Le 14 novembre 2024, la Commission a déclaré sa demande recevable puis elle a imposé un rétablissement personnel sans liquidation judiciaire.
La SA [16] informée des mesures le 20 janvier 2025 a saisi la Commission d’une contestation par courrier reçu le 27 janvier 2025, préconisant un moratoire.
Le dossier et le recours ont été reçus au greffe de ce tribunal le 05 février 2025.
Madame [M] [C] et ses créanciers connus ont été convoqués à l’audience du 10 avril 2025, par lettre recommandée avec avis de réception, en application de l’article R.733-16 du Code de la consommation.
Lors de cette audience, Madame [M] [C] a expliqué avoir toujours travaillé en intérim ; qu’elle a un BAC secrétariat ; qu’au moment du dépôt du dossier, elle n’avait plus aucune ressource car avait travaillé moins de 60 jours pour son dernier employeur ; qu’elle avait préalablement occupé un poste moyennant 1.400€ pendant cinq ans dans une entreprise qui l’a licenciée pour inaptitude physique ; qu’elle vit seule. Elle a produit un document témoignant d’une dette supplémentaire auprès de la [11] de 1.020,81€ au titre d’un indu de prime d’activité. Elle a précisé avoir déposé un dossier car ne parvenait plus à finir le mois et que les prêts étaient destinés à se meubler après une séparation.

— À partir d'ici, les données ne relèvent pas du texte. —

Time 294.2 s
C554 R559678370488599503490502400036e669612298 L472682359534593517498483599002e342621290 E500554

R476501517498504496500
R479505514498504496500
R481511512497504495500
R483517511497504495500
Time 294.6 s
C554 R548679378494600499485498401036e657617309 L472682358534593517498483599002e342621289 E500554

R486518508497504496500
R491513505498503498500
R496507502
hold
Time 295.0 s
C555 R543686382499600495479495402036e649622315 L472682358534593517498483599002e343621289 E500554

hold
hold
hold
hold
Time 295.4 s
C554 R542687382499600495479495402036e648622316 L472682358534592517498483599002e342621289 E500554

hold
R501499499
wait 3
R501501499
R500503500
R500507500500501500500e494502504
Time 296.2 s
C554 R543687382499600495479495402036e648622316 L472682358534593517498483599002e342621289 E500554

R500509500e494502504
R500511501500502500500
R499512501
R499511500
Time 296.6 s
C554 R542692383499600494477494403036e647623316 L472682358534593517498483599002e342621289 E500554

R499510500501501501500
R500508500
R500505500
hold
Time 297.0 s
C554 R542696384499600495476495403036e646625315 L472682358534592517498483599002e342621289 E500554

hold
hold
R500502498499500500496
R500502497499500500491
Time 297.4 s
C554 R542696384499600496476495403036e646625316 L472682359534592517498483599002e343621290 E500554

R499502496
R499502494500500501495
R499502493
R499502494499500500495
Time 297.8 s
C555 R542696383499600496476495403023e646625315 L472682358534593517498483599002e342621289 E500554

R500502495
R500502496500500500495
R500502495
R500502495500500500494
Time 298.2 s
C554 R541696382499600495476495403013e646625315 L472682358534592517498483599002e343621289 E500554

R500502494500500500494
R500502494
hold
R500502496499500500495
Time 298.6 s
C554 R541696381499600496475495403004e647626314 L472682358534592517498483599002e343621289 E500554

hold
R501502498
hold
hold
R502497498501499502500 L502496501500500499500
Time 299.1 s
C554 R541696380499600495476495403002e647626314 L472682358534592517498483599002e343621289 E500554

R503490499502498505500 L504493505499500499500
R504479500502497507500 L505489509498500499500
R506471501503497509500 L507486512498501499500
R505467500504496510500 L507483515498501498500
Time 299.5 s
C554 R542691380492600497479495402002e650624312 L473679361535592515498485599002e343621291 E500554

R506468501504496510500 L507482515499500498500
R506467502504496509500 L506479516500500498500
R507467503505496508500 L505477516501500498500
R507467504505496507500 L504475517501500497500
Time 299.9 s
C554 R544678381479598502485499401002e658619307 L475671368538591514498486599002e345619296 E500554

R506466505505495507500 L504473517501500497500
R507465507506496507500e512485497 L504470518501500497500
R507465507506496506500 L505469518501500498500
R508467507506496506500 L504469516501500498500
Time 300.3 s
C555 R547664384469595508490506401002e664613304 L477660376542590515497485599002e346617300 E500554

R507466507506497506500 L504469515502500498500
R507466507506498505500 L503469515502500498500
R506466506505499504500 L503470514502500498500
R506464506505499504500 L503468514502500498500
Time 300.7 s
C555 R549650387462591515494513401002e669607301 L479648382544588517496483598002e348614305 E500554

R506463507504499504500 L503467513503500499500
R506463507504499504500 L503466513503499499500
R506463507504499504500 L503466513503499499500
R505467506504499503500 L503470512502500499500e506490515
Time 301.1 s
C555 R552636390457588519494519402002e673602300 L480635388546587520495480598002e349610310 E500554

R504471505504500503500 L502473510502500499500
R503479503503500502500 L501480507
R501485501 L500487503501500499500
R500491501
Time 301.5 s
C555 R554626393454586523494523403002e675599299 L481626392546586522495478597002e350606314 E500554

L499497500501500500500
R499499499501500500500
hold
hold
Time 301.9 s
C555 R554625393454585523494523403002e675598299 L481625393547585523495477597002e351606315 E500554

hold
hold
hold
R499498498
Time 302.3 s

Usant de la faculté ouverte par les dispositions de l’article R.713-4 du Code de la consommation permettant de comparaître par écrit, par courrier réceptionné avant l’audience, la SA [16] a confirmé les termes de son recours faisant valoir la perception de ressources par la débitrice, un retour à l’emploi demeurant envisageable. Elle a indiqué des créances correspondant à un découvert bancaire de 300€ outre un regroupement des crédits de 6.243,47€.
De même, la société [27] mandatée par [17] a fait part de son absence à l’audience tout en indiquant qu’un rééchelonnement des dettes ne permet pas le maintien des conditions d’assurance éventuellement souscrites. Le [10] a fait valoir une dette de 989,11€ et enfin la [11] a informé le Tribunal de son absence à l’audience outre de l’absence de créances.
Malgré signature de l’avis de réception de la lettre de convocations, les autres créanciers n’ont pas été représentés et n’ont pas formulé d’observations par écrit de sorte que le présent jugement, de premier ressort, sera réputé contradictoire.
L’affaire a été mise en délibéré au 23 mai 2025.
MOTIFS DE LA DÉCISION
Sur la forme
Conformément à l’article L.741-4 et R.741-1 du Code de la consommation, la décision de la commission de surendettement se prononçant sur la mesure de rétablissement personnel sans liquidation judiciaire peut faire l’objet d’un recours devant le juge des contentieux de la protection dans un délai de 30 jours à compter de sa notification, par déclaration remise ou adressée par lettre recommandée avec demande d’avis de réception au secrétariat de la commission.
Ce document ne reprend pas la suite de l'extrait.